One thing you may want to keep an eye on is the number of failed modification calls at a position.
I have the same question. Could the output of sample-probs help with this in some way? For example, if we have the percentile ranks of each of the probability scores at a particular position? Also, for some reason, I have not yet figured out how to restrict the output of modkit commands (pileup, sample-probs) to methylated A's. An answer to this will be also be very helpful, thanks!
Hello @psidhwani,
I have the same question. Could the output of sample-probs help with this in some way?

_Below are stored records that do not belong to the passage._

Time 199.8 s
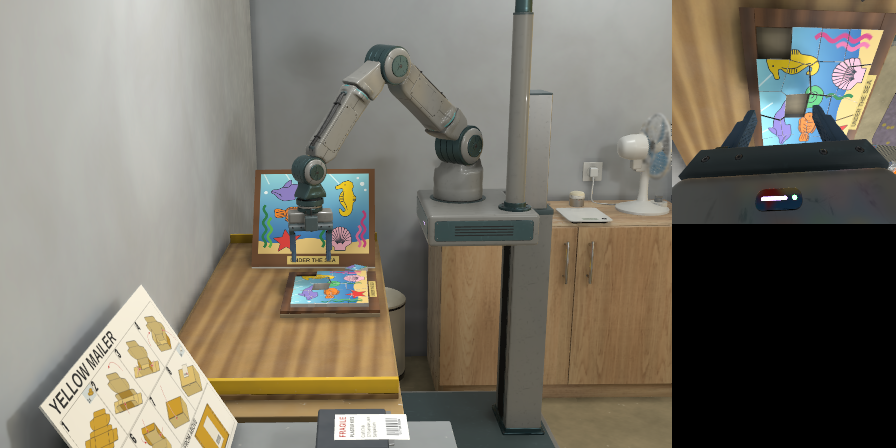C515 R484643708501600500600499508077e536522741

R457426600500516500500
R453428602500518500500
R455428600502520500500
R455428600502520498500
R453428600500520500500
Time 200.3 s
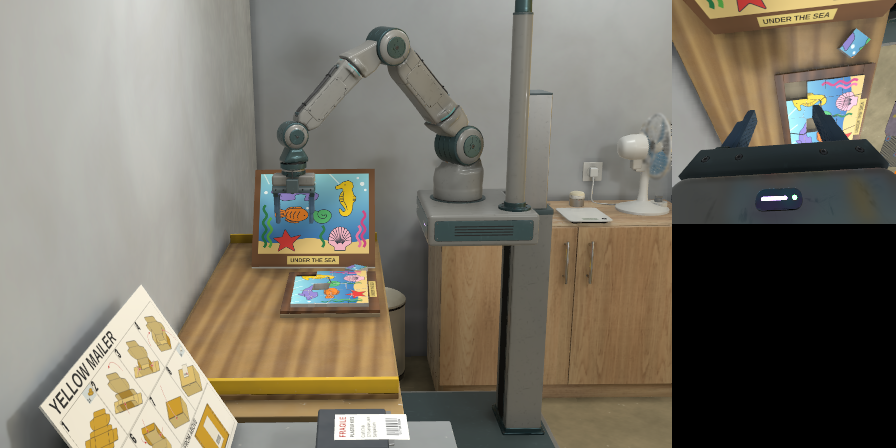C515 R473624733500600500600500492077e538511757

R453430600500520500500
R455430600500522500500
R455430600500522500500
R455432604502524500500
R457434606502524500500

For example, if we have the percentile ranks of each of the probability scores at a particular position?
I have to give this some thought, as of right now I don't have a solution other than to use the sample-probs output to manually set threshold values per modification.
Also, for some reason, I have not yet figured out how to restrict the output of modkit commands (pileup, sample-probs) to methylated A's. An answer to this will be also be very helpful, thanks!
For pileup you can use --motif A 0. The sample-probs command doesn't have a motif option, but all of the modifications are output individually. You could remove the modifications with adjust and --motif, but honestly I'm not sure it's worth making the extra files when you could just remove/ignore the outputs for non-A mods.